Let’s clear up a couple of things:

  • The Apple savings account isn’t offering a market-leading interest rate, and it was literally just launched, so obviously, there’s no way that it has anything to do with accelerated outflows at Schwab, State Street, and M&T.
  • The deposits that are moving are largely uninsured deposits that are fleeing to safety in the wake of SVB. These are going to the largest U.S. banks (because they are seen as too big to fail) and to alternative products such as money market funds or Treasury bills (which are not subject to the same liquidity concerns as bank deposit accounts). This movement isn’t motivated by a desire for higher yields.
  • It’s unclear how depositors’ desire for higher rates is influencing these accelerated outflows, but my guess is that it is a relatively small part of the overall picture (especially for fully-insured depositors), and it likely conforms to what banks’ models have been predicting for a while.    

We’ll get a better understanding of the deposit landscape over the next couple of weeks, as analysts pour over all the earnings results.
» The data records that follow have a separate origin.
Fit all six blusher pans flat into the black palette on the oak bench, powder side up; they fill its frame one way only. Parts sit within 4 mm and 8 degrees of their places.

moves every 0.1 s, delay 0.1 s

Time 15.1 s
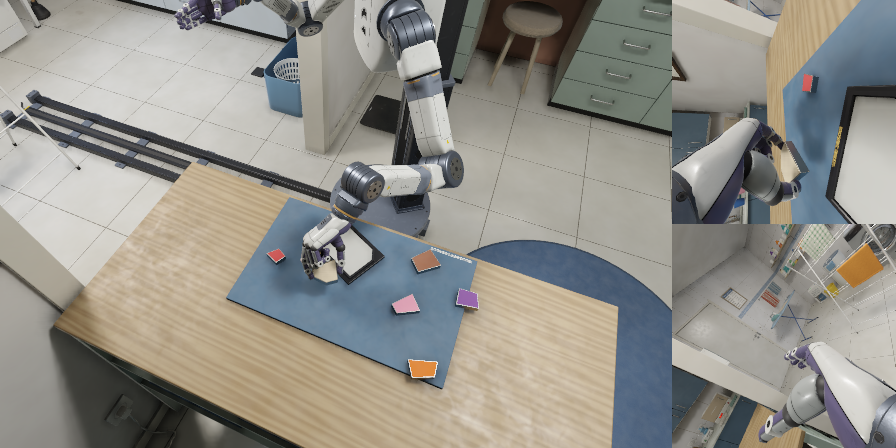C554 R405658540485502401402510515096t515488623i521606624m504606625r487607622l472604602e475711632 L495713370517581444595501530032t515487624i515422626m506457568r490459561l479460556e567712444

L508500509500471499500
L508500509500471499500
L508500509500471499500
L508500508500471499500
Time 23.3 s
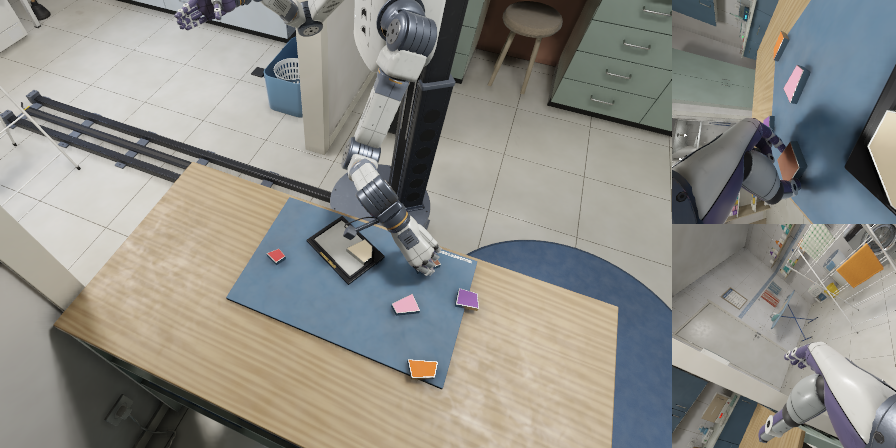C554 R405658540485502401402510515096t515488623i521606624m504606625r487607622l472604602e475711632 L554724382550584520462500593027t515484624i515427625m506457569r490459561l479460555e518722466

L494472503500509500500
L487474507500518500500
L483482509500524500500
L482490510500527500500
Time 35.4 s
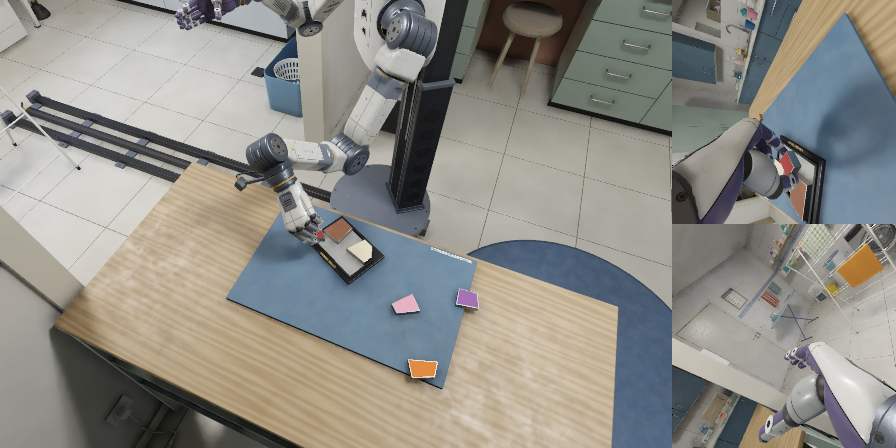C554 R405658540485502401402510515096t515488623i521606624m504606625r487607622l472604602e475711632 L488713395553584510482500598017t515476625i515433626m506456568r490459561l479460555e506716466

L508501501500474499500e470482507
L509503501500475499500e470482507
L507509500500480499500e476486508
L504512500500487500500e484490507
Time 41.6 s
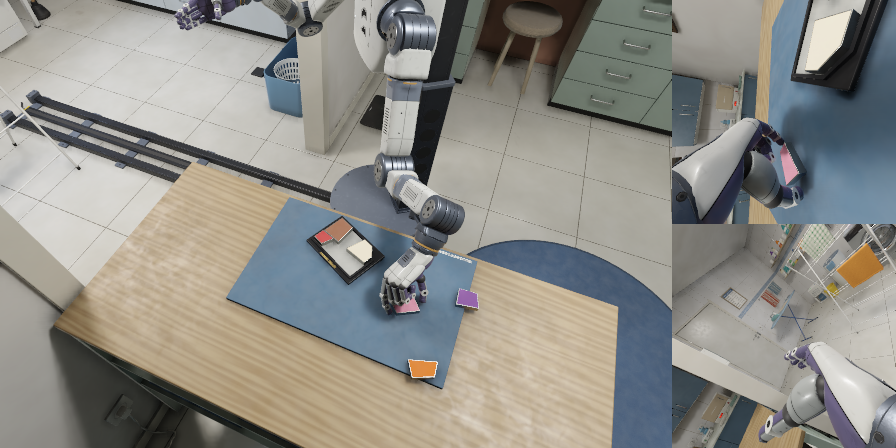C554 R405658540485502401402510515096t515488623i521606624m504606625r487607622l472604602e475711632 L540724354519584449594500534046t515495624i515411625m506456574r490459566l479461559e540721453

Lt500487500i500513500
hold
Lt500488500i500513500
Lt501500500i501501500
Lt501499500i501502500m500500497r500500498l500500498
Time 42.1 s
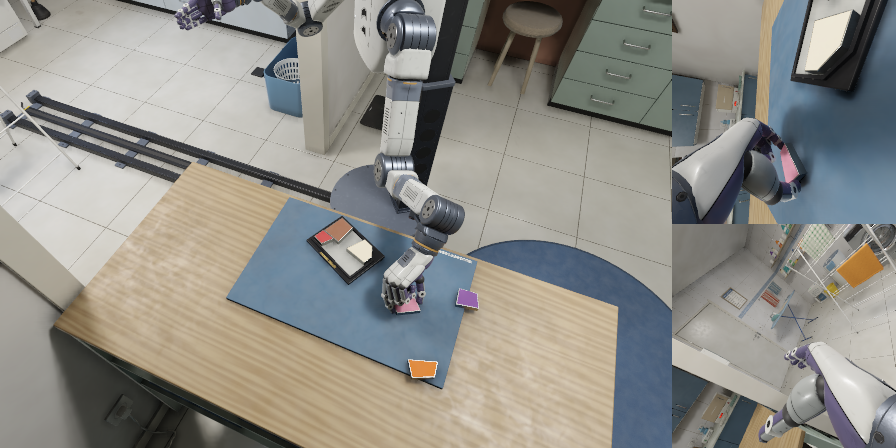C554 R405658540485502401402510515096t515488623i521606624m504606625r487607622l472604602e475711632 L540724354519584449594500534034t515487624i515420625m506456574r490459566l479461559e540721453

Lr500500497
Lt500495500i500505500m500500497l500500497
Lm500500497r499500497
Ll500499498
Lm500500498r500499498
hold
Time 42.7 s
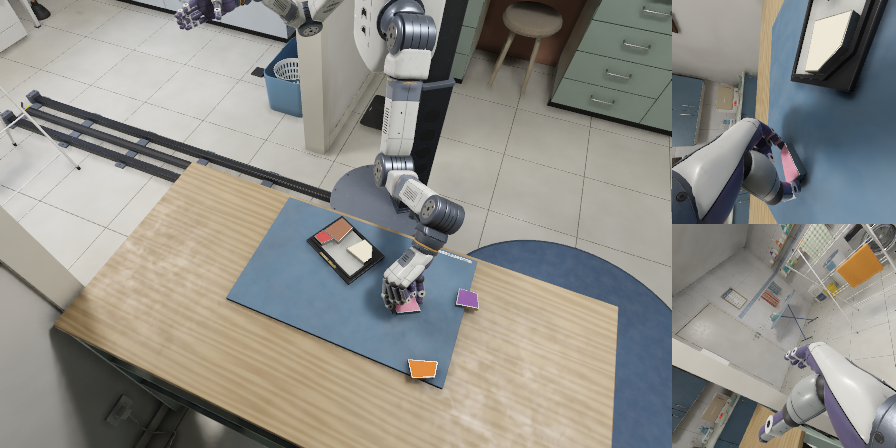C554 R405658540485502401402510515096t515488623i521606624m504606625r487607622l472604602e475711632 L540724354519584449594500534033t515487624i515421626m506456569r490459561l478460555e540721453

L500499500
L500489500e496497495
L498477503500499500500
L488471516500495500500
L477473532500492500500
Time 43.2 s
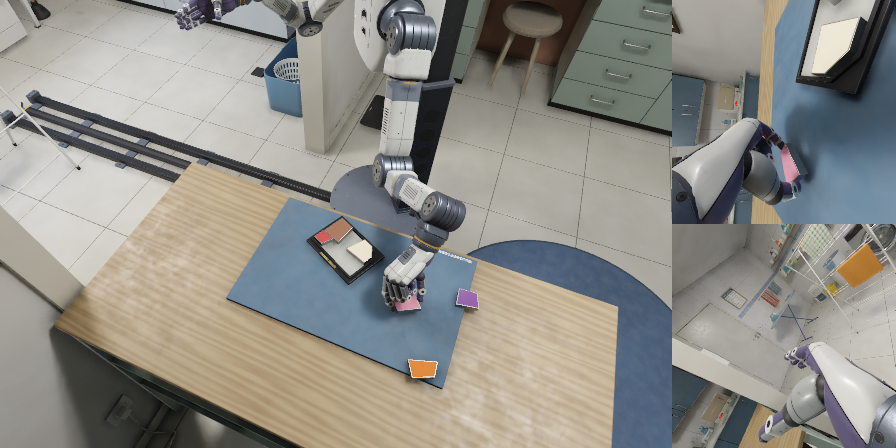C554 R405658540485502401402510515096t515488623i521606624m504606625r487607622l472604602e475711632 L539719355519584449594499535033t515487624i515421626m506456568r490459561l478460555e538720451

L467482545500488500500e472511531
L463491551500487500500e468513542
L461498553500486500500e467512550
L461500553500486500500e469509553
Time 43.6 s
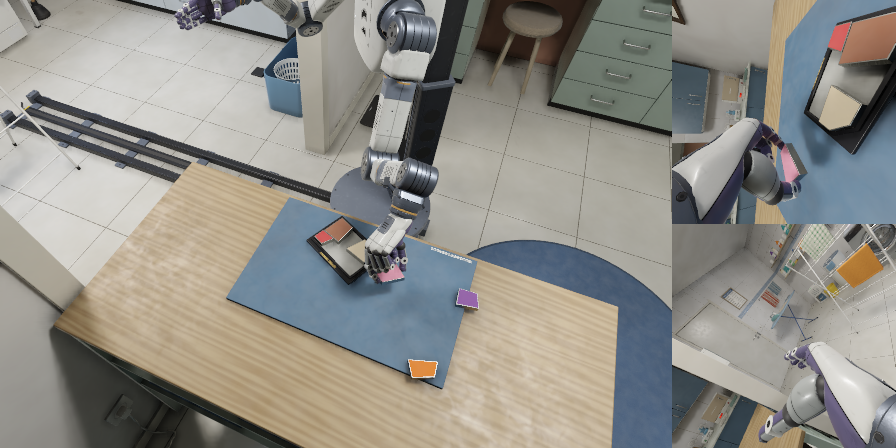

In the meantime, Financial Times – please resist the temptation to write words that don’t make sense. 


2 FINTECH CONTENT RECOMMENDATIONS

#1: Lessons From Ancient Rome: How Banks Can Learn to Love Start-Ups (by Matt Harris, Bain Capital Ventures) 📚

I recently had the opportunity to interview Matt for an upcoming podcast (which I can’t wait for y’all to listen to) and was absolutely blown away by the depth of his perspective on fintech (I shouldn’t have been surprised, given his extensive history in the space).

Anyway, in the meantime, you should read this. It provides a clear window into the strategic thinking driving banks’ interest in acquiring, investing in, partnering with, and buying from fintech companies.  

#2: The Myth of the Broke Millennial (by Jean M. Twenge, The Atlantic) 📚 

Narrative violation!

According to the U.S. Census Bureau, Millennials aren’t, in fact, broke. They’re actually doing really well financially! In 2021 dollars, Millennials are making more money than Gen X’ers and Boomers at the same age. The news is especially good for Millennial women, who are outearning their Boomer counterparts (when they were the same age) by a significant margin.

The financial services implications of this are both obvious and important. Adjust your mental models accordingly.


1 QUESTION TO PONDER

Which geographic region is going to produce the next great fintech case study?

It’s a bit of a tradition in fintech to pluck case studies out of different geographic regions and hold them up as examples of larger trends that will soon be sweeping the globe. China and super apps. The UK and open banking. Kenya and mobile payments.

Where is the next case study going to come from? And what larger trend will it exemplify?